The Only Living Witness: The True Story Of Ted Bundy
The Story Page 2
For months, I had been coming to the prison to see Ted. Each time I drove up, I would be accosted by a blue-clad trusty, leaning on a rake in the parking lot, wanting to know if I was an attorney. This day, to my surprise, the importuning felons were missing. And gone, too, were the raucous seagulls that in the springtime wheel and screech above the prison kitchens, or stand nattering at one another under the guard towers. Many inmates will swear that they are served creamed chicken with suspicious frequency during seagull season.
The tedium of prison life and prolonged isolation's regressive effect on personality are in large part responsible for such fears. Many convicts retreat into juvenile narcissism; they will exercise their bodies with monkish devotion, immerse themselves in dietary and nutritional literature, and spend hours in careful, loving scrutiny of their hair, their skin, their teeth, their hands and feet.
Ironically, this neurotic self-absorption is fostered by an environment which apart from the threat of violence and the influence of drugs and alcohol is physically the healthiest that most prisoners have ever known. In some respects, a prison is a hothouse. The inmates vegetate like exotic flora. They lead orderly lives, consume a balanced diet, and are protected in their isolation from many contagious diseases and the majority of the modern world's everyday threats to psychic well being. Much more sinister forces shape them.

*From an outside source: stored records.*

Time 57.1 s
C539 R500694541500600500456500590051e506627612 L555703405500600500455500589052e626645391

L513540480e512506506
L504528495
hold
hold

Convicts generally do not age as quickly as do people on the outside. Nevertheless, their health is a constant preoccupation. Some inmates at the Florida State prison are persuaded that beef liver from the prison slaughterhouse, freshly butchered and stuffed hot from the animal into plastic bag, is a favored masturbatory vessel among the kitchen workers. As a result, many prisoners refuse to eat the beef liver on psycho-hygienic grounds.

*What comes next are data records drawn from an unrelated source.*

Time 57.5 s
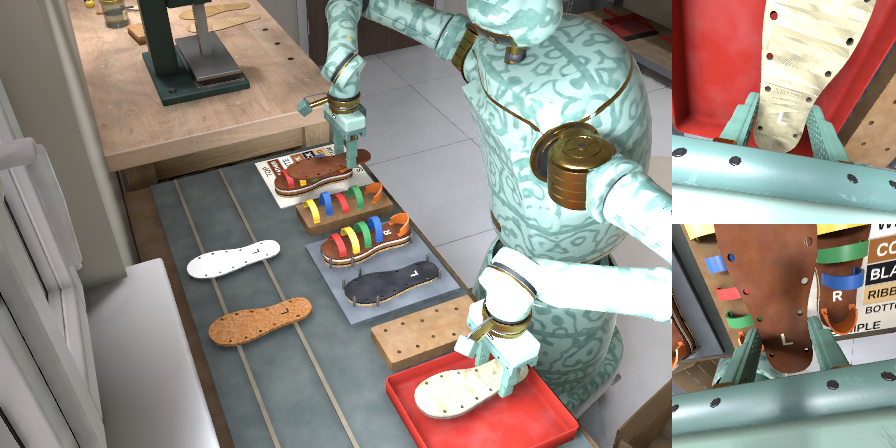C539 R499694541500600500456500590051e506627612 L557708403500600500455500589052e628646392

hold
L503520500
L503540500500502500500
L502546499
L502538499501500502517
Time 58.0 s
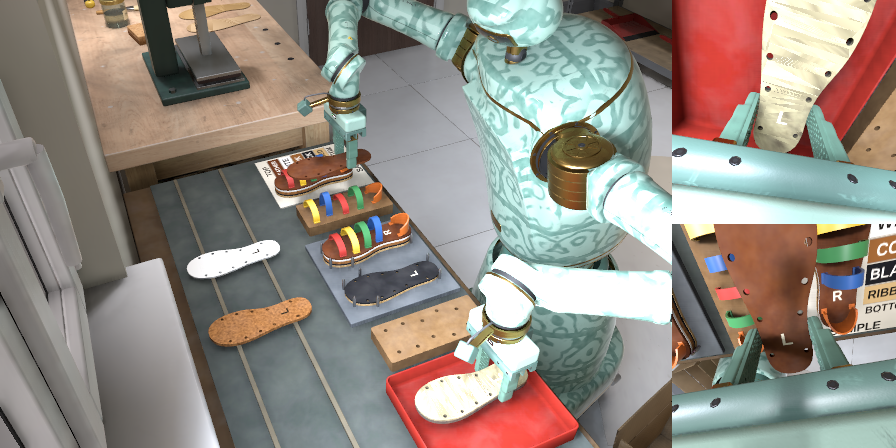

More feared and gossiped about than the food, however, is the prison medical staff. One story widely credited inside the walls has an inmate being given an injection for an abscessed tooth. The needle misses, and he develops an ear infection. After surgery, he goes deaf in that ear as the infection spreads to his other ear. During a second operation, the doctor fumbles with his scalpel and puts out the prisoner's eye. Eventually, the man is returned to his cell; he is deaf, blind in one eye, and missing one arm due to complications following an improper administration of anesthetics.

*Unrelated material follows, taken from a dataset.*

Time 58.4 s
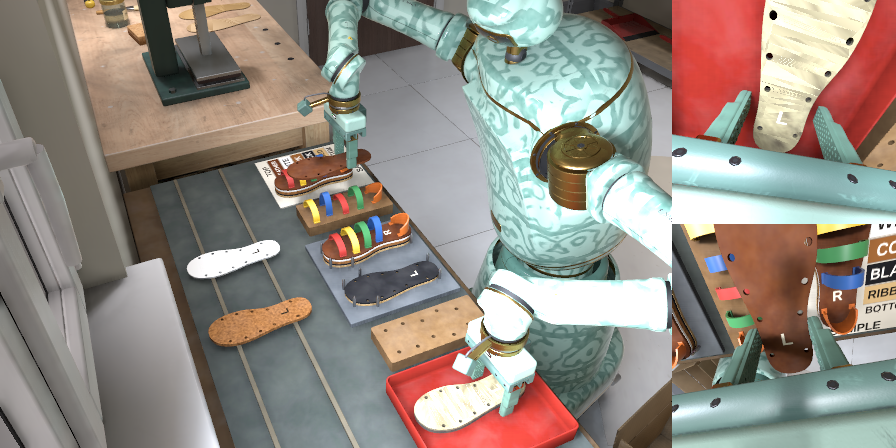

The swamp thrum of a billion insects greeted Hugh and me as we walked from our rental car toward the prison itself. Ahead was a pastel lime-colored structure enclosed by a double row of high cyclone fences topped with razor wire. Between the two fences is an open area once patrolled by guard dogs. The fearsome-looking Dobermans and German shepherds have been retired ever since a pair of the animals accompanied a group of prisoners on an attempted escape.
Theodore Robert Bundy was among the more than 1,400 felons then housed at the Florida State Prison. He and 180 or so other inmates were kept in Q, R, S and T wings, the lock-down blocks of the longest Death Row in the United States. These men do not mingle with the general population of the prison; in Ted's case, that would mean almost certain assault by fellow inmates whose rough notions of justice prescribe no mercy for so-called baby rapers.
Instead, Ted and the rest of the men on The Row spent almost all their time alone in individual cells, awaiting the day when, as the story had it, a guard would place a taut rubber band around the condemned man's penis, pack cotton wadding up his rectum, and lead him down to Old Sparky for electrocution.
John Spenkelink was executed at Florida State Prison (Ted later would occupy his cell in the spring of 1979). The day Spenkelink was put to death, a popular Jacksonville disc jockey aired a recording of sizzling bacon and dedicated it to the doomed killer.